The new monarch said the late queen was aware of her position in bringing together divided communities “whom history had separated”.

The king, responding to a message of condolence on behalf of the people of Northern Ireland from Stormont Assembly speaker Alex Maskey, said: “Through all those years, she never ceased to pray for the best of times for this place and for its people, whose stories she knew, whose sorrows our family had felt, and for whom she had a great affection and regard.

“My mother felt deeply, I know, the significance of the role she herself played in bringing together those whom history had separated, and in extending a hand to make possible the healing of long-held hurts.”

With significant figures from Northern Ireland watching, the king said about the late queen: “Now, with that shining example before me, and with God’s help, I take up my new duties resolved to seek the welfare of all the inhabitants of Northern Ireland.”

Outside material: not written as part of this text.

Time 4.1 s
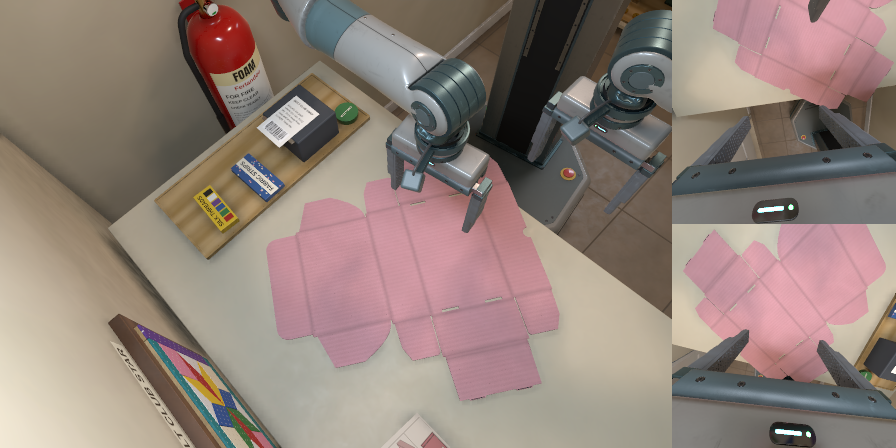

Charles and Camilla will then travel to St Anne’s Cathedral in Belfast where they will attend a service of reflection for the life of the queen.

The new monarch will also meet leaders from all the major faiths in Northern Ireland.

Before leaving, Charles and Camilla will undertake a walkabout at Writers’ Square near St Anne’s Cathedral.

The royal pair last visited Northern Ireland in March of this year, when the then-prince met with people who had fled from the invasion of Ukraine. 

Yesterday, Chris Heaton-Harris urged Stormont party leaders to form an executive “as soon as possible”.

He made the comments in his remarks to the House of Commons, saying: 

“I know the House shares my view that Northern Ireland needs a stable, fully functioning devolved government to deliver on the issues that matter to people most.”

Sinn Fein Vice President Michelle O’Neill and DUP leader Jeffrey Donaldson are among those at Hillsborough Castle for the visit.

The DUP withdrew from the Executive earlier this year in protest over the post-Brexit Northern Ireland Protocol, a special arrangement that keeps Northern Ireland in the EU’s single market for goods, avoiding a hard border with the Republic of Ireland. 

Speaking this morning, Donaldson welcomed the attendance of all main political parties at Hillsborough Castle for the visit of the king and his wife.

“It is a recognition that the king has a role in reconciliation here. “e has demonstrated a very sharp insight into Northern Ireland and shown a great interest in the development of Hillsborough Castle,” Donaldson said.

“He is sensitive of political differences here and keen to build on reconciliation.”

He added: “There are lots of people here today, here to welcome their new head of state. “There is a lot of interest in the monarchy here in Northern Ireland.

- Contains reporting from Press Association.